Desde este origen mítico, el ser humano da nombre a lo que descubre y a aquello de lo que toma posesión.
Quizás por eso, por ser otro dislate expansionista, Hillary Clinton se reía a las espaldas del presidente Donald Trump, cuando aseguró que cambiaría Golfo de México por golfo de América, informó el medio digital The Conversation.
En el ámbito de la toponomástica, disciplina dedicada al estudio de los nombres de lugar, conocemos casos de cambios de nombres.
Algunos de ellos, extranjeros, han sido modificados en español para ser más fieles al nombre autóctono: pocos saben que los pelos turcos más famosos fueron, antes de los implantes, los de los conejos y los gatos de Angora, como se conocía en español la capital de Turquía, Ankara, hasta los años veinte.
Las retoponimizaciones, como se conocen estas modificaciones, no son extrañas. De hecho, son bastante frecuentes, especialmente motivadas por circunstancias históricas, como las que se reflejan en el callejero de los pueblos y ciudades.
A nadie se le escapa que estos nombres cambian según los avatares históricos.
Trump ha inaugurado su nuevo mandato con algunas veleidades. Una es retoponimizar el Golfo de México, que pasará a denominarse Golfo de América. El presidente desconoce algunos aspectos interesantes.
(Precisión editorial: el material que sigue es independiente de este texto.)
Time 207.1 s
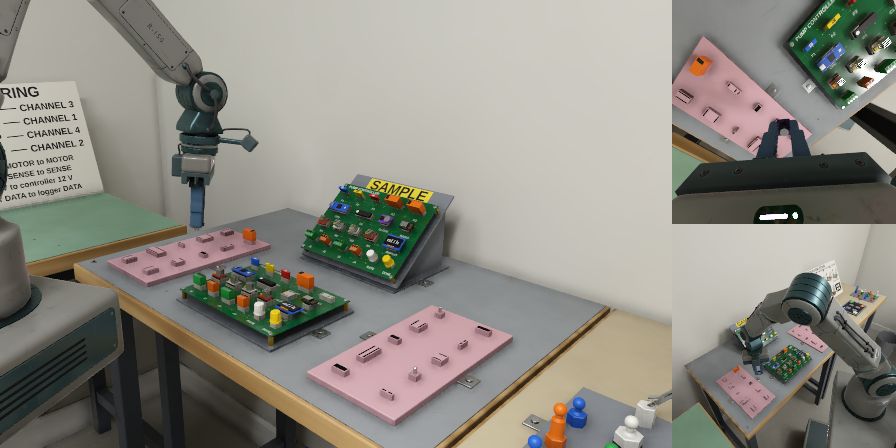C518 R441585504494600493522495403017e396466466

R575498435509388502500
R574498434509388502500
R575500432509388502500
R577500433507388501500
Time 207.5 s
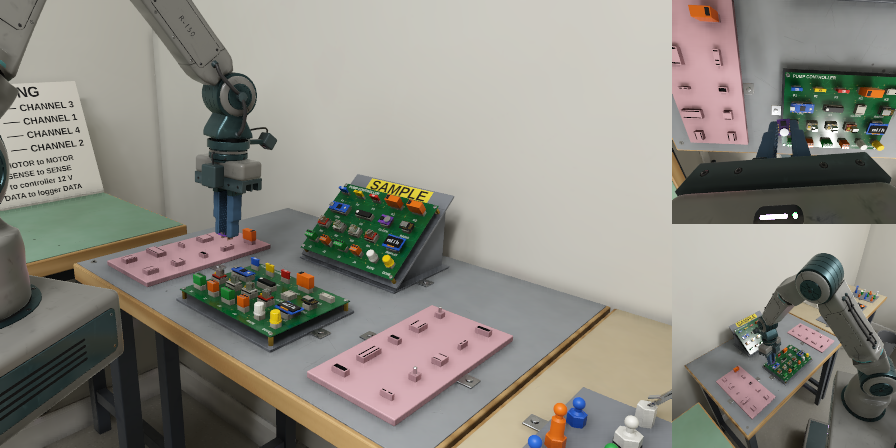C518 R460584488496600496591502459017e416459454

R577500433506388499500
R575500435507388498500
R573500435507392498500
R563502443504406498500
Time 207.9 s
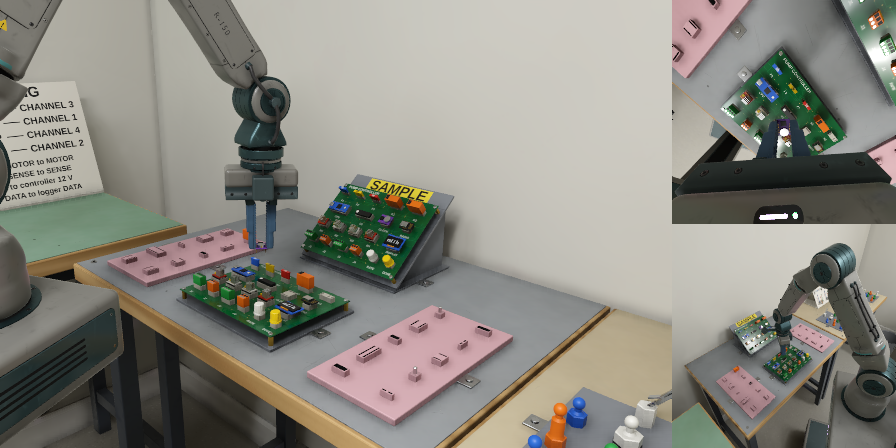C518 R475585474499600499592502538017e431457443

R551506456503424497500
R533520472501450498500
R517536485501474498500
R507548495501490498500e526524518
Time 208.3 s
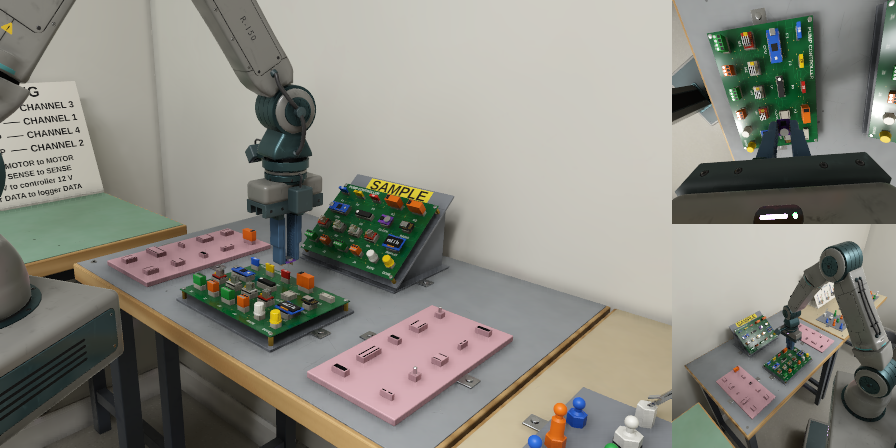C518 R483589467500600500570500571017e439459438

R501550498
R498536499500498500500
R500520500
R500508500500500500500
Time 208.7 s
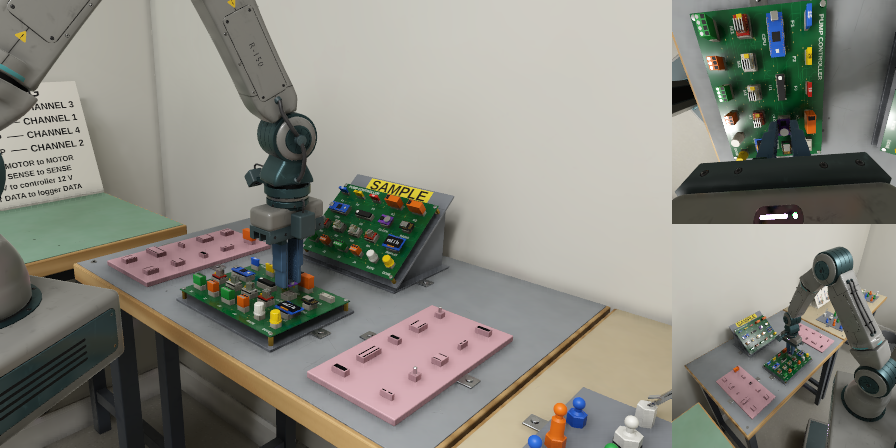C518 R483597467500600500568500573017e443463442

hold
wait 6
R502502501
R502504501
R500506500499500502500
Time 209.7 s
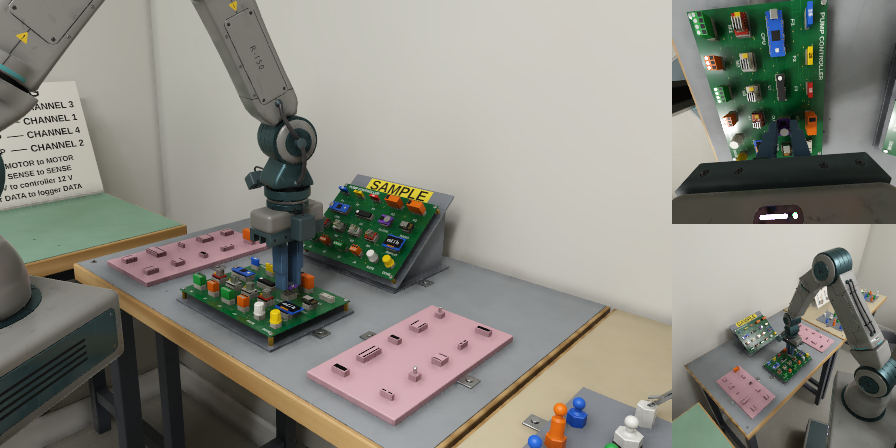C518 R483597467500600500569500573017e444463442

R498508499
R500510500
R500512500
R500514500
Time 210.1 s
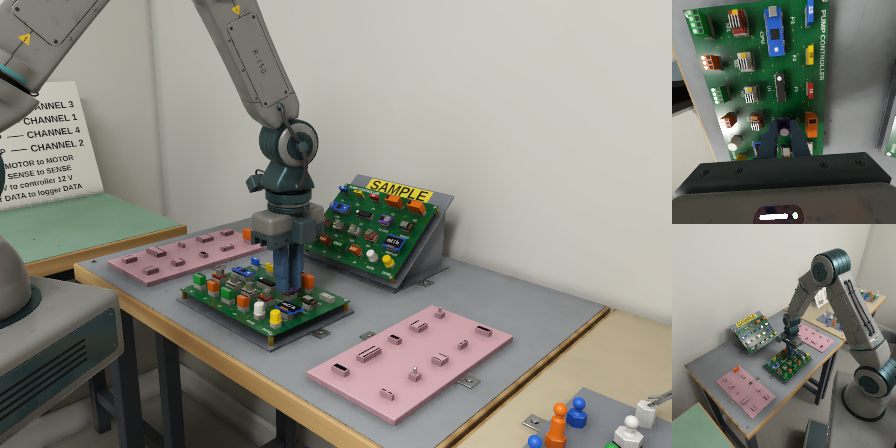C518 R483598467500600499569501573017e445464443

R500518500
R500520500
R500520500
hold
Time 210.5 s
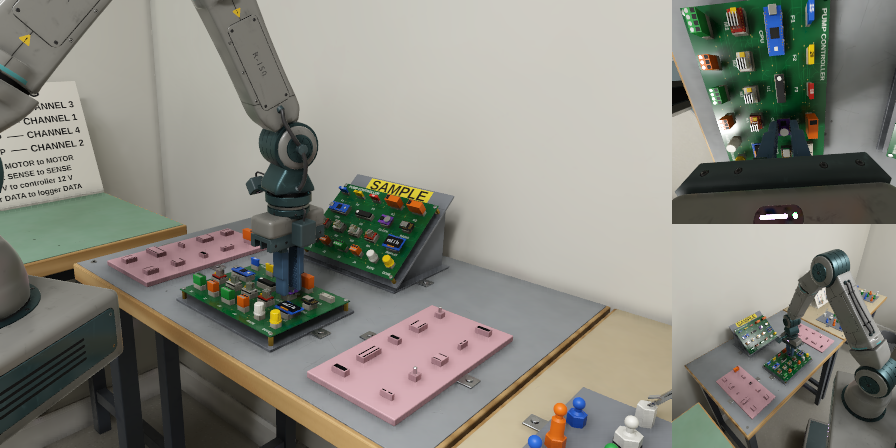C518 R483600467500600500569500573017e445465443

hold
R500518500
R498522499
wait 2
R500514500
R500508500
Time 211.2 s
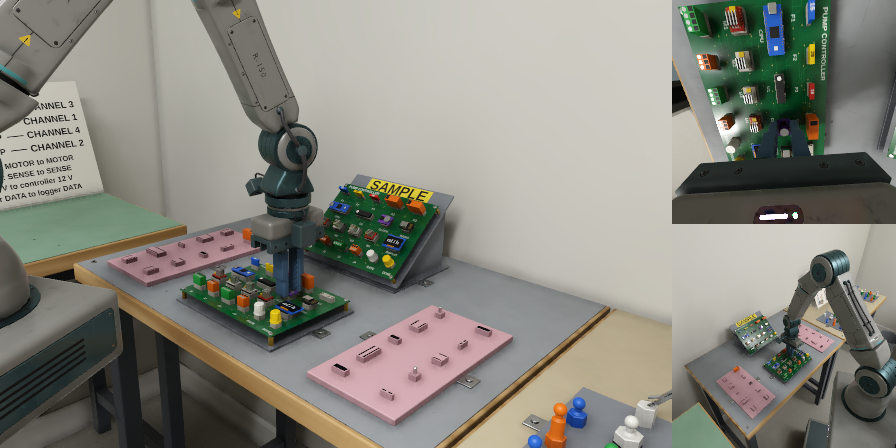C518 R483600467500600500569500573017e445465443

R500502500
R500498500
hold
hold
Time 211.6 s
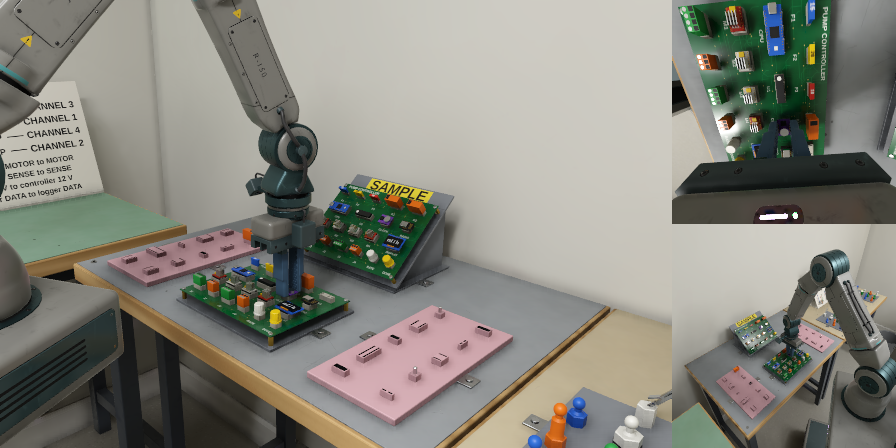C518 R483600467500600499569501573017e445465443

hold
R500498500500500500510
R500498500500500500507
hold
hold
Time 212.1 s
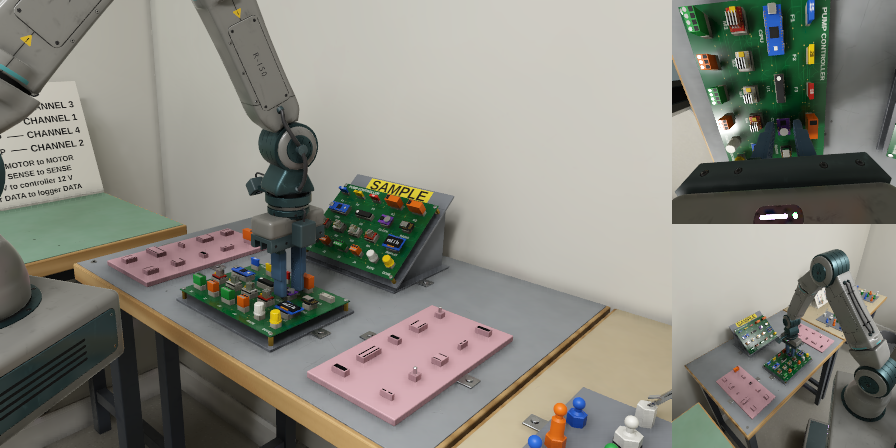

El primer dato ignorado es que la sinécdoque en toponimia lleva a la inexactitud y a la confusión: América es un continente; su país se denomina Estados Unidos de América. Por tanto, su America first. (América primero) resulta, en rigor, equívoco y desacertado (supongo que no incluye en su lema a los mexicanos o guatemaltecos).
El Diccionario de la lengua española recomienda estadunidense para el “natural de los Estados Unidos de América”, en lugar de americano, que es el habitante del continente, desde el Cabo de Hornos a Murchison.
Por ello, me atrevo a recomendarle, si persiste su afán chovinista, que sustituya el nombre del golfo por el de Golfo de Estados Unidos. Al menos sería más preciso.
La ignorancia trumpista desconoce la documentación histórica. Desde fechas muy tempranas esta zona recibe un nombre referente a Nueva España o a México.
En la Descripción de las Indias Occidentales, de Antonio de Herrera y Tordesillas (1601), aparece la denominación golfo de Nueva España, y golfo Mexicano en la Breve descripción del mundo, de Fernández de Medrano (1686). Incluso seno mexicano, en el Marañón y Amazonas, de Manuel Rodríguez (1684). El
Diccionario de la lengua española recoge “golfo” como sinónimo afín de “seno”.
El documento más antiguo que alude a este nombre es la anónima Traducción de la Cosmografía de Pedro Apiano (1548 y 1575): “a quien unos llaman Golfo Mexicano, otros Florido, y otros de Cortés”. El señor presidente podría haber elegido Golfo Florido, que al menos tiene empaque histórico.
Trump ignora que esos topónimos, que afectan a la navegación, requieren el consenso necesario para evitar equívocos en las cartas náuticas, y necesitan la aquiescencia de instituciones internacionales como la Organización Hidrográfica Internacional y el Grupo de Expertos en Nombres Geográficos de Naciones Unidas. Aunque también esta retoponimización puede ser excusa para descolgarse de estos organismos.
Trump podrá cambiar el topónimo del mismo modo que se cambia la antroponimia: mi familia y mis amigos me llaman Fran, pero en el registro civil mis padres me inscribieron oficialmente como Francisco de Asís. En Estados Unidos, con Trump, podrá llamarse como quieran. Internacionalmente y por acuerdo será Golfo de México.